Лерка удивленно взглянул на Сахана - бескровное, обострившееся лицо, нос утиный, глаза посажены глубоко, мутные - и встретил такую звериную злобу, что смутился.
- Почему ты им такую... странную смерть надумал - голыми, с барабаном и яму одну?
- Потому, что страшнее ничего нет. А тебе не понять.
Во весь путь Сахан ничего больше не сказал и только за Бутырским валом, возле самого рынка, бросил:
- Вон он, твой свободный рынок - тушенку на валенки меняет.
Лерка проследил его взгляд и увидел мужиков, рядящихся о чем-то у дощатых строений. Хлипкий человечек, роняющий из-под руки вложенные друг в друга валенки, мотал головой, а дюжий мужик в распахнутом кителе совал ему банку американских консервов, отливавшую жестяным золотом.
- Не стоит она валенок, - заметил Лерка.
- На десятку помажем, что отдаст? - предложил Сахан, оживившись.
- По рукам.
Не успели они разбить руки, как хлипкий мужичок решительно зажал свои валенки и отошел.
- Говорил тебе! - воскликнул Лерка.
- Странно, - протянул Сахан. - Ну да ладно, червонец за мной.
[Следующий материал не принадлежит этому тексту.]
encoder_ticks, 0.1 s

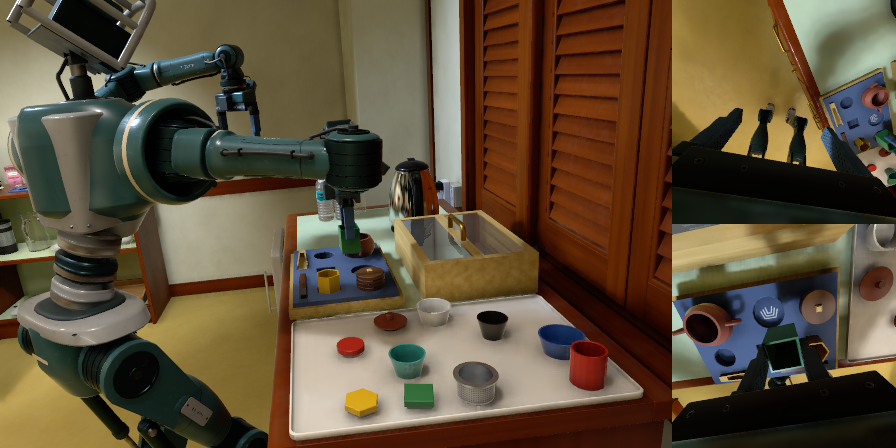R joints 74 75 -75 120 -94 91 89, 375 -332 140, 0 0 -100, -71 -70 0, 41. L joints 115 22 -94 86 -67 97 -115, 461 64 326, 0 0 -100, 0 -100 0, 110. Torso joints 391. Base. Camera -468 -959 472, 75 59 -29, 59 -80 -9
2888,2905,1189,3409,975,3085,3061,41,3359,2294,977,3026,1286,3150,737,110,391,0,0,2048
Отдам при возможности. А теперь идем.
Но Лерка остановился, не в силах одолеть рыночные ворота.
- Сахан, иди один, - взмолился он. - Не могу я там... я тебя здесь ждать буду.
- Замерзнешь, - отрезал Сахан. - Этой твари хозяин нужен под пару. Богатый песец, меня с ним заметут - моргнуть не успею.